Le quotient intellectuel matérialisé par un chiffre a-t-il une signification en lui-même  ? Faut-il, en fait, l’intégrer dans un bilan psychologique  ?

En clinique, lorsque l’on peut obtenir un score de QI qui a un sens (car la passation n’est pas toujours facile ou des difficultés psychologiques peuvent rendre le test inutilisable), celui-ci a un sens. Il permet de savoir où se situe globalement un individu par rapport aux autres au niveau cognitif. Il n’a pas toujours de sens et il ne faut certainement pas toujours l’intégrer dans un bilan psychologique. Il est surtout utile quand un tableau clinique pourrait s’expliquer par une défaillance générale ou pas. Par exemple, on fait la différence entre une personne avec un retard mental (QI faible) et qui, pour cette raison, a du mal à lire et une personne dyslexique avec un QI moyen ou supérieur. Cela influence ce qu’on peut envisager comme accompagnement.

Le QI reste-t-il le même tout au long de la vie  ?

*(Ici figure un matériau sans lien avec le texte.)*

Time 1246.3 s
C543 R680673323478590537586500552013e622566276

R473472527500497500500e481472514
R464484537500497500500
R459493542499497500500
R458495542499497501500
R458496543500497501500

Il est statistiquement très stable à partir de l’adolescence. Cela veut dire qu’en général il ne varie pas beaucoup, mais il y a des cas particuliers qui peuvent correspondre à des traumatismes, des maladies mentales ou autres.

En quelles circonstances l’établissement du QI est-il utile chez l’adulte  ? En quoi un bilan d’intelligence peut-il aider  ?

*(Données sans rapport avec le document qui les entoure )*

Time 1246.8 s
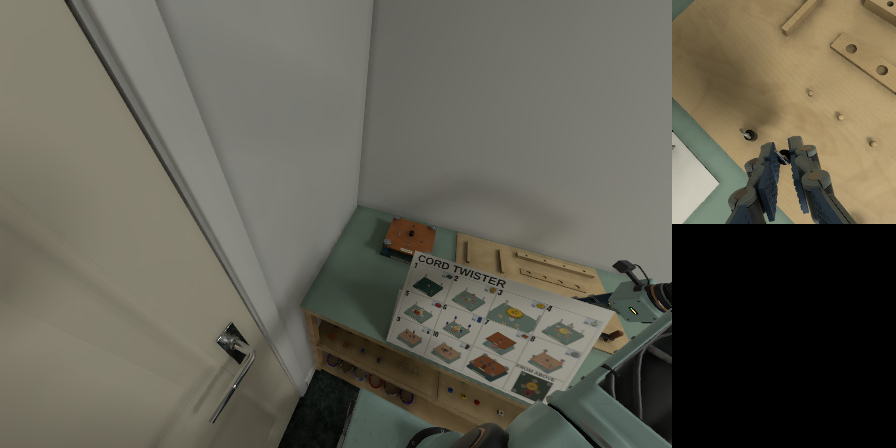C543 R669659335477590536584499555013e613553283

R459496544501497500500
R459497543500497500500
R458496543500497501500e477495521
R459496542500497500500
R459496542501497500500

Cela peut permettre à certains adultes d’être rassurés sur leurs capacités. Dans le cas des adultes ayant un QI élevé, notamment les adultes à haut potentiel intellectuel (QI de 130 ou plus), cela peut dans certains cas expliquer un sentiment de décalage qu’ils ont toujours ressenti sans le comprendre. Dans le cas de maladies neurodégénératives, cela donne aussi une mesure objective de l’évolution des troubles. Si l’on va un peu plus loin que le seul QI total (ce que permettent les tests), on peut également, pour les enfants comme pour les adultes, avoir une idée plus précise du fonctionnement mental, connaître les points forts et les points faibles et ainsi trouver des stratégies d’adaptation.

Que faut-il penser des tests proposés sur le Web  ?

On peut s’en méfier, car ils ne sont en général pas étalonnés. Cependant, ils ressemblent assez souvent aux véritables tests, vus de loin.